Hisahiro Yoshida scite author profile

Vascularization of organs generally occurs by remodelling of the preexisting vascular system during their differentiation and growth to enable them to perform their specific functions during development. The molecules required by early vascular systems, many of which are receptor tyrosine kinases and their ligands, have been defined by analysis of mutant mice. As most of these mice die during early gestation before many of their organs have developed, the molecules responsible for vascularization during organogenesis have not been identified. The cell-surface receptor CXCR4 is a seven-transmembrane-spanning, G-protein-coupled receptor for the CXC chemokine PBSF/SDF-1 (for pre-B-cell growth-stimulating factor/stromal-cell-derived factor), which is responsible for B-cell lymphopoiesis, bone-marrow myelopoiesis and cardiac ventricular septum formation.

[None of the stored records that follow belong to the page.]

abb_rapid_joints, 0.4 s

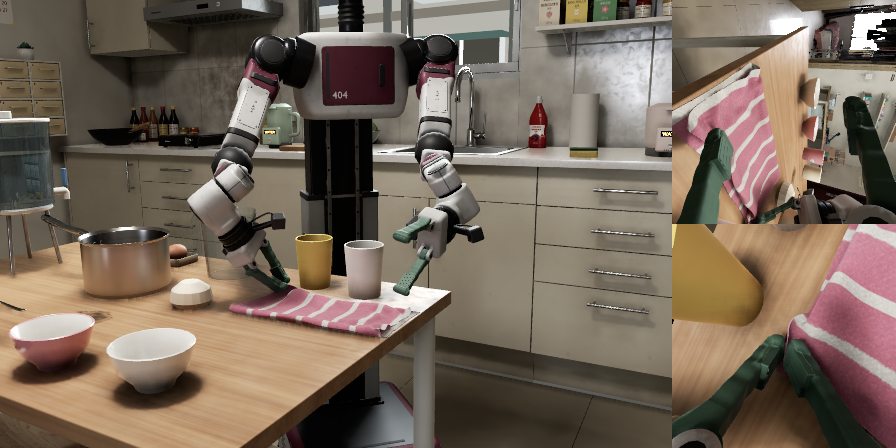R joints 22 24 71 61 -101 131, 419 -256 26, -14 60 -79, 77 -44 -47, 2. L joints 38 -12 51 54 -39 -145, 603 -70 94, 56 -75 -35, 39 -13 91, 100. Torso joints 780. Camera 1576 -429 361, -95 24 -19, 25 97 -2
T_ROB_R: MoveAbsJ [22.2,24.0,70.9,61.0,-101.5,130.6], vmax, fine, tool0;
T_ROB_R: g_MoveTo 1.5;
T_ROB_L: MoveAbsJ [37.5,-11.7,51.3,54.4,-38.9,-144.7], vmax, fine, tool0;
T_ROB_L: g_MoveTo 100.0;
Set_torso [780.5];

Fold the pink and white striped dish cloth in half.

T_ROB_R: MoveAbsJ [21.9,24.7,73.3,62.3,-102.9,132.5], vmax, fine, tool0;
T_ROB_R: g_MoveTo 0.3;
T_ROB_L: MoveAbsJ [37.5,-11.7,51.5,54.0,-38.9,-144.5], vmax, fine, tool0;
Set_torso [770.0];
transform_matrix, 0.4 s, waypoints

CXCR4 also functions as a co-receptor for T-cell-line tropic human immunodeficiency virus HIV-1. Here we report that CXCR4 is expressed in developing vascular endothelial cells, and that mice lacking CXCR4 or PBSF/SDF-1 have defective formation of the large vessels supplying the gastrointestinal tract. In addition, mice lacking CXCR4 die in utero and are defective in vascular development, haematopoiesis and cardiogenesis, like mice lacking PBSF/SDF-1, indicating that CXCR4 is a primary physiological receptor for PBSF/SDF-1. We conclude that PBSF/SDF-1 and CXCR4 define a new signalling system for organ vascularization.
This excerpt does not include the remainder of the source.